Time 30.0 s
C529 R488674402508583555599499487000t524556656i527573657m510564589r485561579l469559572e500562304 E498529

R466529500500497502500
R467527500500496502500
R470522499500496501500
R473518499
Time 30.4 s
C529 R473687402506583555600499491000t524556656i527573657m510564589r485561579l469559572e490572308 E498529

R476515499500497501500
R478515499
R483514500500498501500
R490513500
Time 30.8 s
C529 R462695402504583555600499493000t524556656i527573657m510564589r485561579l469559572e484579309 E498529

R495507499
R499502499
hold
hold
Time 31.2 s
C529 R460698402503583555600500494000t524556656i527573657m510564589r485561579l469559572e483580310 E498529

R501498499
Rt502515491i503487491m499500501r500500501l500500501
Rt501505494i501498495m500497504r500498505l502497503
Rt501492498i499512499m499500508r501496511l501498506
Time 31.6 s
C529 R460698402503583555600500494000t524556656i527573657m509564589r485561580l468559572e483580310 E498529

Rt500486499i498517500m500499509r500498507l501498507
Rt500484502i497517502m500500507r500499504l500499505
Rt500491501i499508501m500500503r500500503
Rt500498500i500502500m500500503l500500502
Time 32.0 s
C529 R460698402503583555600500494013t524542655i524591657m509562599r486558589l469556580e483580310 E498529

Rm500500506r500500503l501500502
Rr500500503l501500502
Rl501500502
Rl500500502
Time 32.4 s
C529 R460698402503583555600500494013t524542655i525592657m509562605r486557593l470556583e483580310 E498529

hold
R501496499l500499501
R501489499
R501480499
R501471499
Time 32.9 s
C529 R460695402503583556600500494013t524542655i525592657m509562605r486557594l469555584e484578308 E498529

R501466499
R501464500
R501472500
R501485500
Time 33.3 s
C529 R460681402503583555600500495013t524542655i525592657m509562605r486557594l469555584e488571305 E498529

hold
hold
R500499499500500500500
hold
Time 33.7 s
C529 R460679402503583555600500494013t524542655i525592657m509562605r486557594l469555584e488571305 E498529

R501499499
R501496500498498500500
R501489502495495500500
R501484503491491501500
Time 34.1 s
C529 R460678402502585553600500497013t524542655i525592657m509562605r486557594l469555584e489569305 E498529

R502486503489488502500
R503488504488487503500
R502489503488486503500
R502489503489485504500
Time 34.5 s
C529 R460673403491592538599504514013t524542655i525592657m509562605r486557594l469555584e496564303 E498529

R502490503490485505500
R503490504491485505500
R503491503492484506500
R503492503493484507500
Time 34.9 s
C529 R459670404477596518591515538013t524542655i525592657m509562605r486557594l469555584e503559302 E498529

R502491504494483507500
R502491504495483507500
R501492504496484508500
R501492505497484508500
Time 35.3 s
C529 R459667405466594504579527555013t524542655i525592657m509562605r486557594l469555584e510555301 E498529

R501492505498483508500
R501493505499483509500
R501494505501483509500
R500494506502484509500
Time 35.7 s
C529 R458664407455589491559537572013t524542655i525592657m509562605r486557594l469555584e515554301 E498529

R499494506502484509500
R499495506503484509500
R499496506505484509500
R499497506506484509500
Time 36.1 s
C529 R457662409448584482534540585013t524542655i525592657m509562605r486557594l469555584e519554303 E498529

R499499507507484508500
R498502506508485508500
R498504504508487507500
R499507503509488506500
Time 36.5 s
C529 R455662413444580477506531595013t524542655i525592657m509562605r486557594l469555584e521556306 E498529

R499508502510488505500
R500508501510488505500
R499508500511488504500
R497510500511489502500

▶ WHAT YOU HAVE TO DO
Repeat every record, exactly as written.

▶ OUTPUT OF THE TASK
Time 30.0 s
C529 R488674402508583555599499487000t524556656i527573657m510564589r485561579l469559572e500562304 E498529

R466529500500497502500
R467527500500496502500
R470522499500496501500
R473518499
Time 30.4 s
C529 R473687402506583555600499491000t524556656i527573657m510564589r485561579l469559572e490572308 E498529

R476515499500497501500
R478515499
R483514500500498501500
R490513500
Time 30.8 s
C529 R462695402504583555600499493000t524556656i527573657m510564589r485561579l469559572e484579309 E498529

R495507499
R499502499
hold
hold
Time 31.2 s
C529 R460698402503583555600500494000t524556656i527573657m510564589r485561579l469559572e483580310 E498529

R501498499
Rt502515491i503487491m499500501r500500501l500500501
Rt501505494i501498495m500497504r500498505l502497503
Rt501492498i499512499m499500508r501496511l501498506
Time 31.6 s
C529 R460698402503583555600500494000t524556656i527573657m509564589r485561580l468559572e483580310 E498529

Rt500486499i498517500m500499509r500498507l501498507
Rt500484502i497517502m500500507r500499504l500499505
Rt500491501i499508501m500500503r500500503
Rt500498500i500502500m500500503l500500502
Time 32.0 s
C529 R460698402503583555600500494013t524542655i524591657m509562599r486558589l469556580e483580310 E498529

Rm500500506r500500503l501500502
Rr500500503l501500502
Rl501500502
Rl500500502
Time 32.4 s
C529 R460698402503583555600500494013t524542655i525592657m509562605r486557593l470556583e483580310 E498529

hold
R501496499l500499501
R501489499
R501480499
R501471499
Time 32.9 s
C529 R460695402503583556600500494013t524542655i525592657m509562605r486557594l469555584e484578308 E498529

R501466499
R501464500
R501472500
R501485500
Time 33.3 s
C529 R460681402503583555600500495013t524542655i525592657m509562605r486557594l469555584e488571305 E498529

hold
hold
R500499499500500500500
hold
Time 33.7 s
C529 R460679402503583555600500494013t524542655i525592657m509562605r486557594l469555584e488571305 E498529

R501499499
R501496500498498500500
R501489502495495500500
R501484503491491501500
Time 34.1 s
C529 R460678402502585553600500497013t524542655i525592657m509562605r486557594l469555584e489569305 E498529

R502486503489488502500
R503488504488487503500
R502489503488486503500
R502489503489485504500
Time 34.5 s
C529 R460673403491592538599504514013t524542655i525592657m509562605r486557594l469555584e496564303 E498529

R502490503490485505500
R503490504491485505500
R503491503492484506500
R503492503493484507500
Time 34.9 s
C529 R459670404477596518591515538013t524542655i525592657m509562605r486557594l469555584e503559302 E498529

R502491504494483507500
R502491504495483507500
R501492504496484508500
R501492505497484508500
Time 35.3 s
C529 R459667405466594504579527555013t524542655i525592657m509562605r486557594l469555584e510555301 E498529

R501492505498483508500
R501493505499483509500
R501494505501483509500
R500494506502484509500
Time 35.7 s
C529 R458664407455589491559537572013t524542655i525592657m509562605r486557594l469555584e515554301 E498529

R499494506502484509500
R499495506503484509500
R499496506505484509500
R499497506506484509500
Time 36.1 s
C529 R457662409448584482534540585013t524542655i525592657m509562605r486557594l469555584e519554303 E498529

R499499507507484508500
R498502506508485508500
R498504504508487507500
R499507503509488506500
Time 36.5 s
C529 R455662413444580477506531595013t524542655i525592657m509562605r486557594l469555584e521556306 E498529

R499508502510488505500
R500508501510488505500
R499508500511488504500
R497510500511489502500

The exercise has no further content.